By the evening the situation was such that people were thronging ATMs to withdraw as much cash as they could, gas stations saw long queues of customers waiting to get not only the tanks of their vehicles filled bust also the jerry cans they brought along to horde fuel. The grocers found it very hard to deal with the huge crowds of panic buyers trying to replenish the store houses of their homes. Even the chemists and druggists exhausted their stocks as people bought drugs for the ailing fearing that they might not be able to find any in coming days. And amid all this, people were calling their friends and relatives, trying to get some sense of what was happening, and still more importantly, what all was in store. Social media was also agog with all sorts of speculations and wild guesses – panic-struck people sharing their fears without any hitches and hiccups.
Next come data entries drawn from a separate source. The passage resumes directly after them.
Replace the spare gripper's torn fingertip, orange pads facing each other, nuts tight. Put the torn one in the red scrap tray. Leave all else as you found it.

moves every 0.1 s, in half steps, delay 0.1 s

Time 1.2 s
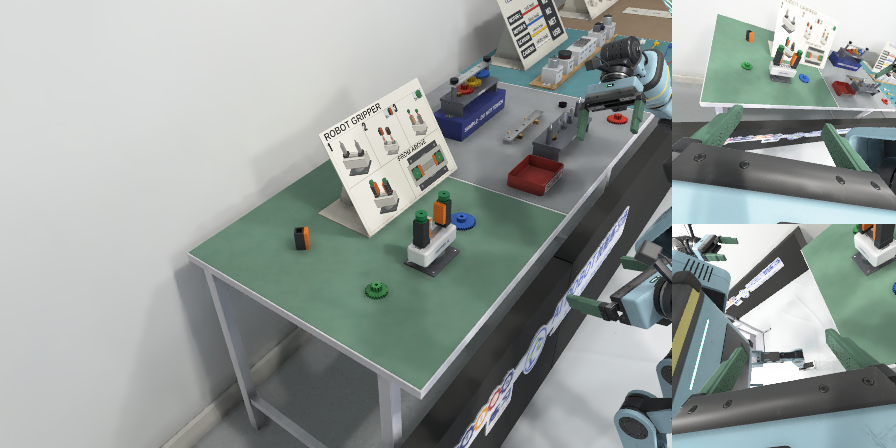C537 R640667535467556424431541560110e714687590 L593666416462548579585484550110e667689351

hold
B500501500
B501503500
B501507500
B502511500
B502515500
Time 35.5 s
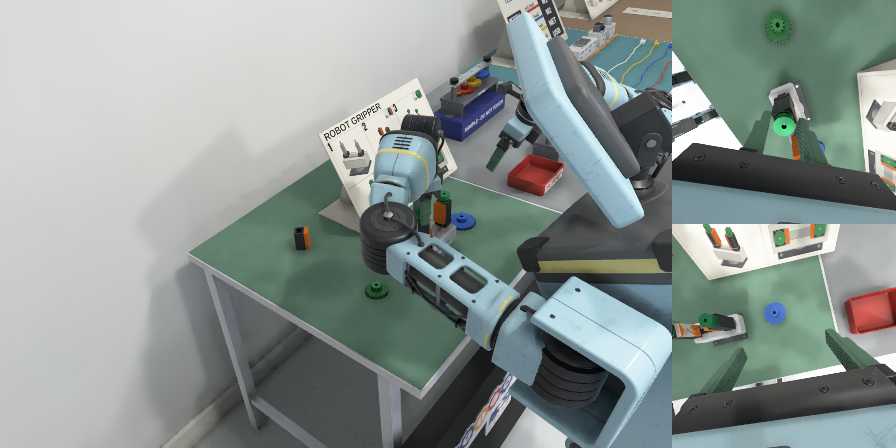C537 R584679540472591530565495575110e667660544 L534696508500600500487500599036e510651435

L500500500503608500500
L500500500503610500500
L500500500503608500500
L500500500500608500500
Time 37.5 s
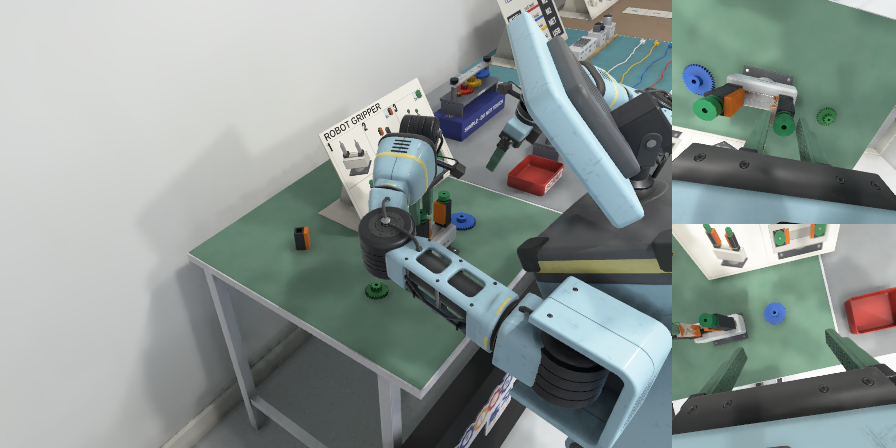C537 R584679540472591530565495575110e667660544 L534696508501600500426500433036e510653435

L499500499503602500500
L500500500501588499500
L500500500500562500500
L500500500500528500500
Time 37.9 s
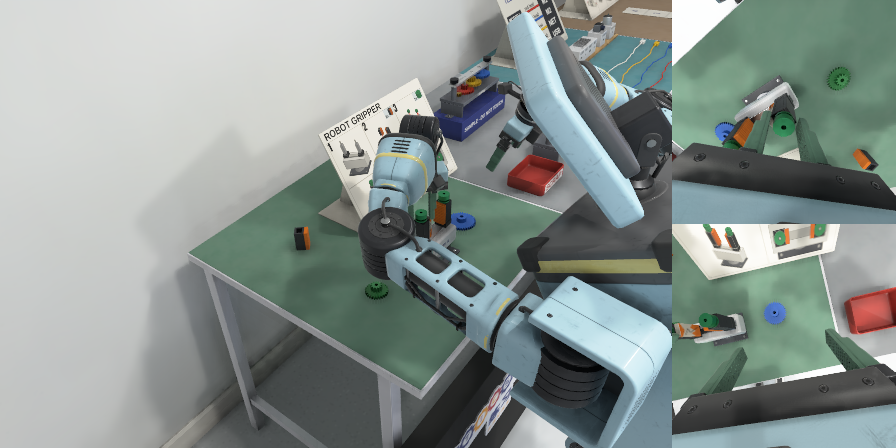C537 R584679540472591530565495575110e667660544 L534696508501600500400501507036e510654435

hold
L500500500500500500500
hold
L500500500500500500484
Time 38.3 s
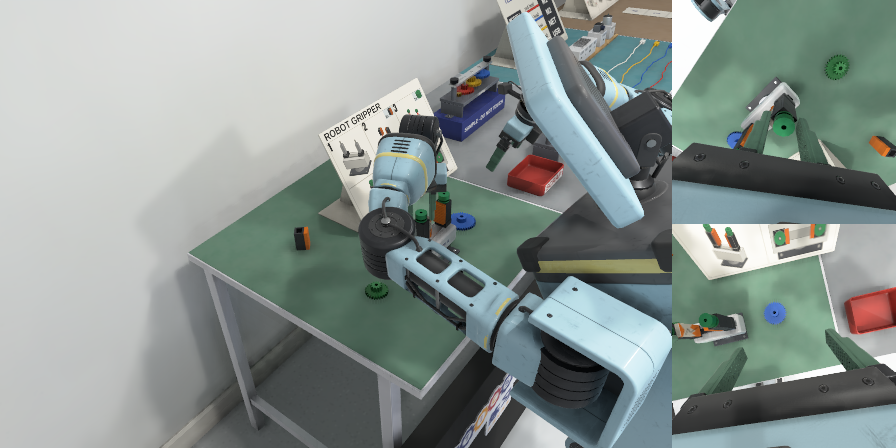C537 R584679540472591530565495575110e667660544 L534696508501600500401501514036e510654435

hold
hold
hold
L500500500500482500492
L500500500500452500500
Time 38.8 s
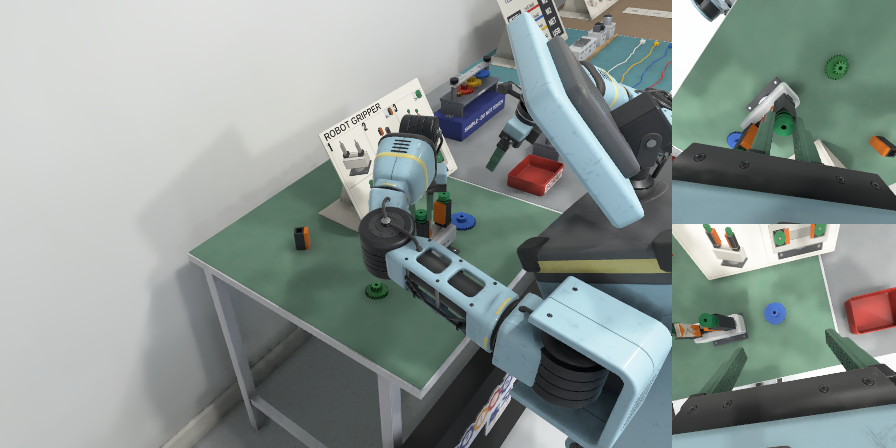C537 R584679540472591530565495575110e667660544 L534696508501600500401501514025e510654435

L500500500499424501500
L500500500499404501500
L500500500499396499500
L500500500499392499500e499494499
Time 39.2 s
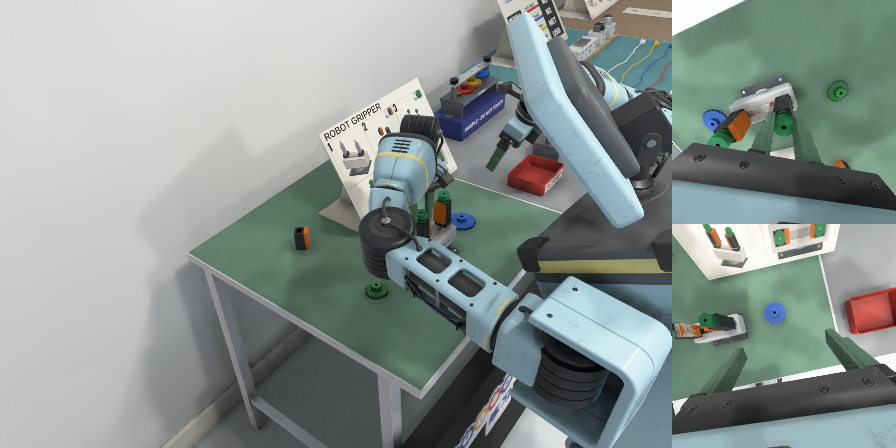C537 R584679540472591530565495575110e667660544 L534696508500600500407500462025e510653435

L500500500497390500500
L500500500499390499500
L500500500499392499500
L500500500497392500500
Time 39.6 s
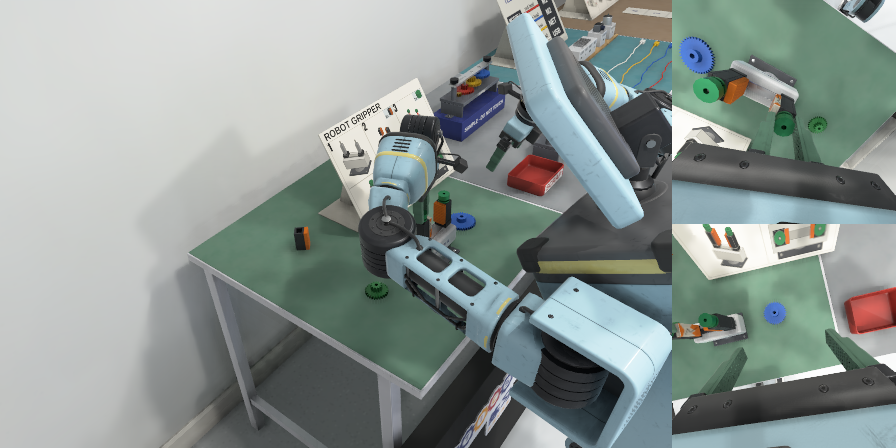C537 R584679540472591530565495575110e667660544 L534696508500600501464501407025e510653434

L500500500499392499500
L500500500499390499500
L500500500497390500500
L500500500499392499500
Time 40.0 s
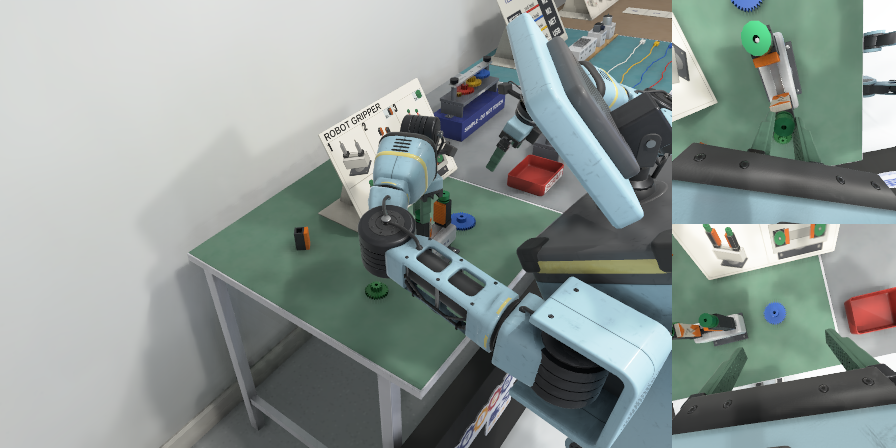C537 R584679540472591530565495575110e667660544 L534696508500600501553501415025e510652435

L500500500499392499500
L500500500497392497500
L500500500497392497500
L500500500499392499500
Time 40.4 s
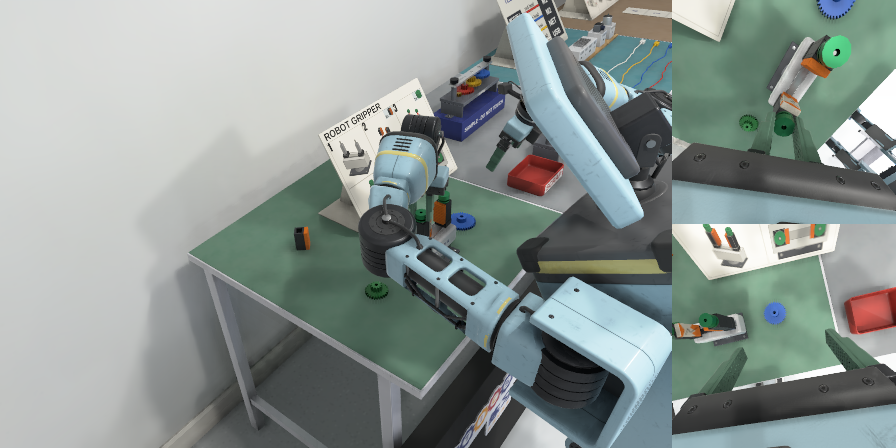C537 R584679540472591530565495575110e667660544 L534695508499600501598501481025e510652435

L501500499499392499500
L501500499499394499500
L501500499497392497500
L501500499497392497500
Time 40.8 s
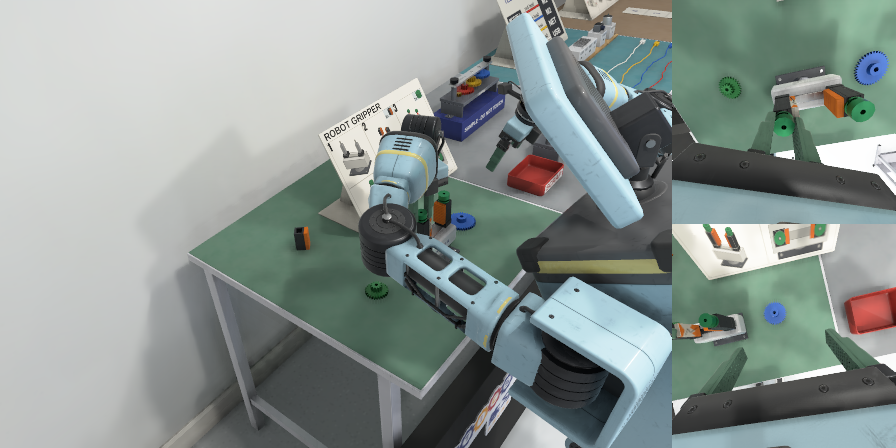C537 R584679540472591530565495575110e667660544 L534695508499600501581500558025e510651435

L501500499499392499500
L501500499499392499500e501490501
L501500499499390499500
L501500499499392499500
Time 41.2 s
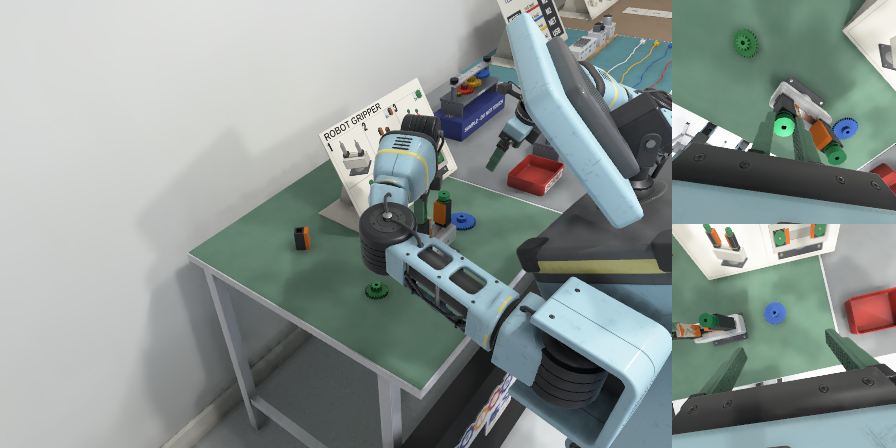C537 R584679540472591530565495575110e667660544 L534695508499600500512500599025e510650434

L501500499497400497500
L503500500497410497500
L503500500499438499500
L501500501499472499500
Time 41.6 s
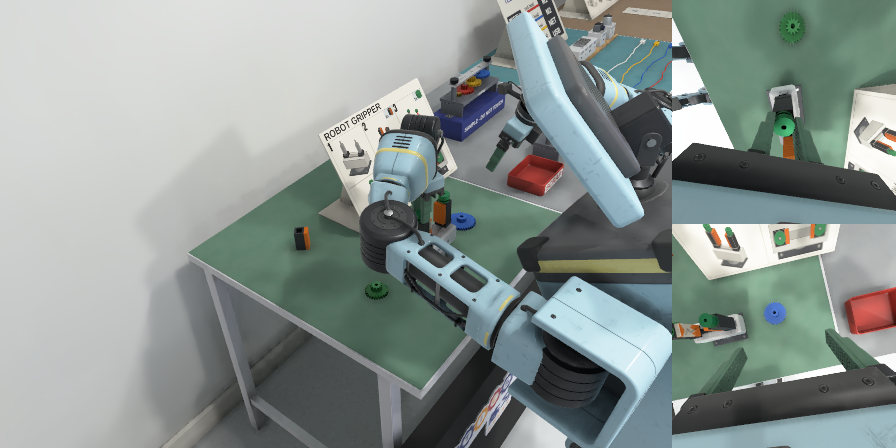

In the wake of this panic, the government was expected to say something and come clean on certain things – at least on the fears that were, in the first place, generated by its own circulars, but nothing of the sort happened. So in the absence of any authoritative explanation coming from the official circles, people were pushed to make guesses as to what it meant that the leaves of doctors have been cancelled and that they have been asked to report on duty by Monday. Or that the hospitals were directed to work as trauma centres. Or for that matter the stores and ration depots of the Civil Supplies and Consumer Affairs department were asked to distribute and dispense with rations as soon as possible. The overly high concentration of passenger buses outside the Police Control Room – lining up both sides of the road from Fire and Emergency Services headquarters to Jehangir Chowk and even in the interiors of Batamaloo during the day was also an extraordinary thing which added to the confusion.

Day after – on Sunday – the government no doubt finally came up with clarifications explaining some of the developments that took place Saturday, but it is even at its best only ‘too little, too late’, for it can in no way undo the trauma that ordinary people faced here on the preceding day. In a place like Kashmir which has been sitting on the edge in the aftermath of Pulwama suicide attack, the lack of government concern with the public panic bordered on insensitivity and cannot be overlooked, for there are so many potential risks in allowing the rumours to replicate for facts, which any administration is duty-bound to share with the citizenry on such occasions and in such tense situations. The government will have to do some explaining about it, and more than that, also take all those people to task who allowed the situation to go adrift as it went on Saturday.